When I wrote this post on the superseding indictment against Marcus Hutchins (MalwareTech) I deferred assessment of the new charges — a differently charged CFAA, a wire fraud, and a false statements charge — until the lawyers weighed in. Last night, the two sides submitted a status report on the superseding indictment, and it’s clear that the government has fixed some glaring problems with its case. (Along the way the defense has argued they need to tweak all but one of the motions they had fully briefed, adding two months to this process, on top of the extra charges.)

By my read, the government has taken a detrimental ruling — that Hutchins will learn of the informant, Randy’s, identity at least a month before trial, if not before, as well as the fact that Hutchins did not, maybe could not, have admitted what they wanted to in his original interrogation but did admit to some other things, and used those setbacks to fix a number of problems with their case.

By my read (not a lawyer, not a judge, looking at just scraps of evidence), the original indictment against Hutchins was drawn up sloppily only as a means to detain him in this country and quickly — the government believed, because this is how things happen in the U S of A — get him to agree to inform on VinnyK and other online criminals. Indeed, fragments of the original interrogation now make it clear that was the intent.

Chartier: I mean, you know, Marcus, I’ll be honest with you. You’re in a fair bit of trouble.

Hutchins: Mmm-hmm.

Chartier: So I think it’s important that you try to give us the best picture, and if you tell me you haven’t talked to these guys for months, you know, you can’t really help yourself out of this hole. Does that make sense?

Hutchins: Yeah.

Chartier: Now, I’m not trying to tell you to do something you’re not doing, but I know you’re more active than you’re letting on, too. Okay?

Hutchins: I’m really not. I have ceased all criminal activity involving

Chartier: Yeah, but you still have access and information about these guys.

Hutchins: What do you mean?
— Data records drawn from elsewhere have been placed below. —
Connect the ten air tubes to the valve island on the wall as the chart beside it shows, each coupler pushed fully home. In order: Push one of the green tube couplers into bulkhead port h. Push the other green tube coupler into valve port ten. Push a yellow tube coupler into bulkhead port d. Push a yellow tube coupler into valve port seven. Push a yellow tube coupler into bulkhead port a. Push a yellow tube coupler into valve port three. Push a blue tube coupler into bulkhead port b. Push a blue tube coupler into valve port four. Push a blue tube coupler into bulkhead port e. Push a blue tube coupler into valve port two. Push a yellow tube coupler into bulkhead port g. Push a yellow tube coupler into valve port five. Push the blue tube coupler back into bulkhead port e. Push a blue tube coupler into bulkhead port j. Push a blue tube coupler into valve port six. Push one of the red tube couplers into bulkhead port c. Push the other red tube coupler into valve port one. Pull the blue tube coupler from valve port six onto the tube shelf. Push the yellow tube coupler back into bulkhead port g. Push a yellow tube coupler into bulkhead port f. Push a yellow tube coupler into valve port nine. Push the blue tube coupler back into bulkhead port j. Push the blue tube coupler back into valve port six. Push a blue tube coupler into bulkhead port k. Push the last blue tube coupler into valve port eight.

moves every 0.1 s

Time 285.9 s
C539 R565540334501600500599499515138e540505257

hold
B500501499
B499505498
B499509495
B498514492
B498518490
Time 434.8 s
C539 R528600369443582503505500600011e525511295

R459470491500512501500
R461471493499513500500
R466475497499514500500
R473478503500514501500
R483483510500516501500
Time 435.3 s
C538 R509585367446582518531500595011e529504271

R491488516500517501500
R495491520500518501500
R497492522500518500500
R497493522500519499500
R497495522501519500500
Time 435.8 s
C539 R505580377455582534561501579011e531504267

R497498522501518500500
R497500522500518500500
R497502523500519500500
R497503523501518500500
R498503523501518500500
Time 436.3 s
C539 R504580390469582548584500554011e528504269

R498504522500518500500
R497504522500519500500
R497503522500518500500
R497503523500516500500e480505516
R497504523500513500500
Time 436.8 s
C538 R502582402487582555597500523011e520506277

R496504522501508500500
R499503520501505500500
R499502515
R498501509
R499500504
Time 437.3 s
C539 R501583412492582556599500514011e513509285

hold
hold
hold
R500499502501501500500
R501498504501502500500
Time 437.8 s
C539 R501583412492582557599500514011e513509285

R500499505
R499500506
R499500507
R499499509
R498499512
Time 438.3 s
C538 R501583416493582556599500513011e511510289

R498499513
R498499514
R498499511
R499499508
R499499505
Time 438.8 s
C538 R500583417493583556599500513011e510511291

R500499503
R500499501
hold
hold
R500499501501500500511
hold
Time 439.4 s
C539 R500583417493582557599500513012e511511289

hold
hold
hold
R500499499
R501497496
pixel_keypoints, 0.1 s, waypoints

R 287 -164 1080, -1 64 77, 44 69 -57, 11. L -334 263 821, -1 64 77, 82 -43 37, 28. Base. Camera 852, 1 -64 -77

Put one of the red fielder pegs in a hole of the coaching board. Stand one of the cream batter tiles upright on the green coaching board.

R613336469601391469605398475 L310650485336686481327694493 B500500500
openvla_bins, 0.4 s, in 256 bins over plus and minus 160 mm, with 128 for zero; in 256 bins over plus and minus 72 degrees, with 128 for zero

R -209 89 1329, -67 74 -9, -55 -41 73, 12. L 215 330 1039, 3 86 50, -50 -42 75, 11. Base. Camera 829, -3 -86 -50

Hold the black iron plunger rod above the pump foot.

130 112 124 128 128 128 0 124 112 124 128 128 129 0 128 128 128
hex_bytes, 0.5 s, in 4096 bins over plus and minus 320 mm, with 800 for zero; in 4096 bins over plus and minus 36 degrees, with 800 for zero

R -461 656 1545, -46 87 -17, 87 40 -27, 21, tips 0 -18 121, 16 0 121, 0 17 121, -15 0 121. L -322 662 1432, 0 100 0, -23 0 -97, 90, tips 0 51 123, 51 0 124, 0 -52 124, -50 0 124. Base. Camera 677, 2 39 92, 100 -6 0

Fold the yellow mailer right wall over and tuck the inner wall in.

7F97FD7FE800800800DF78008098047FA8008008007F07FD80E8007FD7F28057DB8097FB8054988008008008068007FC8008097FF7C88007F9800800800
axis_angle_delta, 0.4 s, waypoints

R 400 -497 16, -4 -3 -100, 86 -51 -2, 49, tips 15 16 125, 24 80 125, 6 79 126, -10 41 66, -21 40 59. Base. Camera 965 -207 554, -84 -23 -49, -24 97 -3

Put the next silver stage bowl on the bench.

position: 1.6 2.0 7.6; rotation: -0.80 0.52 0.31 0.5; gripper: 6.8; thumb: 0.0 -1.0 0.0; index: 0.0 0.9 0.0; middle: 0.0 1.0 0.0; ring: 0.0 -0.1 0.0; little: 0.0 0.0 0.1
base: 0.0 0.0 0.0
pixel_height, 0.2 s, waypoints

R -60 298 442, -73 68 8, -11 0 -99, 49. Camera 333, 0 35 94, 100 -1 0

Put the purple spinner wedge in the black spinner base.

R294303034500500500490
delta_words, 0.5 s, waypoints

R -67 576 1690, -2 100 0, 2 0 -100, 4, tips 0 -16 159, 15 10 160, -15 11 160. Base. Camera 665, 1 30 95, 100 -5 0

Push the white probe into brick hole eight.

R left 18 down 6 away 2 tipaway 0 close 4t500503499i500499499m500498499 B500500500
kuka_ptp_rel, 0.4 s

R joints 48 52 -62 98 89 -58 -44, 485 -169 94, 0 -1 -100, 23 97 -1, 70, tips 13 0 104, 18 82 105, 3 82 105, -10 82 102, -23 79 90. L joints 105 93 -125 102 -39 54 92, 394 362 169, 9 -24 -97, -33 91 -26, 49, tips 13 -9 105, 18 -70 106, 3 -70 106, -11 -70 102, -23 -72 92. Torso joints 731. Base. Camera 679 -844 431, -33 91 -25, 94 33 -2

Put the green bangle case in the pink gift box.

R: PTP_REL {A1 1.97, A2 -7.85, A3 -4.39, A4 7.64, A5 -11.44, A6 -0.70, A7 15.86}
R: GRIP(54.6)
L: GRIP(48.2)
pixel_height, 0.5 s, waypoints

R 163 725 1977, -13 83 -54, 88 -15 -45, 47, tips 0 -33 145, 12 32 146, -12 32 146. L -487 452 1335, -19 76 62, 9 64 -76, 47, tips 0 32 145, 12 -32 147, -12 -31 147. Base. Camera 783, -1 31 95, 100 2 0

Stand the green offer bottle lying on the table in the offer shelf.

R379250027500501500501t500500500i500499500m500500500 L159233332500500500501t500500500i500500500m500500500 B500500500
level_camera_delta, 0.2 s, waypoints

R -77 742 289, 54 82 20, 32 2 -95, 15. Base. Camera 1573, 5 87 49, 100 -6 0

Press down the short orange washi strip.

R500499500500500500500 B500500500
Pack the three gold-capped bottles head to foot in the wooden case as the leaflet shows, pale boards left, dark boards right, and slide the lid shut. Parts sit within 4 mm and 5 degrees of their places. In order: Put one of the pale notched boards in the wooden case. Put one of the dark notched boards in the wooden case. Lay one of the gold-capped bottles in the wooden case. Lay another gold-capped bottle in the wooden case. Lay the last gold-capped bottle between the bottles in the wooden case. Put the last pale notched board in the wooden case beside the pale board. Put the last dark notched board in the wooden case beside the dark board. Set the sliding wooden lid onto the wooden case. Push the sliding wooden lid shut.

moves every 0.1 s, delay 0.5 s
Like, give me a name and I’ll tell you what I know about that.

Chartier: All right, why don’t you start out with this list of nics.

As a result of that sloppiness, the government had just thrown a bunch of crimes — CFAA and wiretapping — into the indictment, with the assumption that it’d be enough to turn the guy who stopped WannaCry into the US government’s latest informant.

While there are no guarantees in criminal cases, I think the defense’s arguments that the government had no proof Hutchins intended to damage the requisite 10 computers in Wisconsin, nor that he had intended to install a device to wiretap, were sound. Indeed, this superseding indictment is largely tacit admission that those arguments may well succeed and blow their original case up. Moreover, I suspect there is and will remain (until this thing goes to trial, if it does) a dispute about how much code someone has to contribute to a piece of malware to be considered its author.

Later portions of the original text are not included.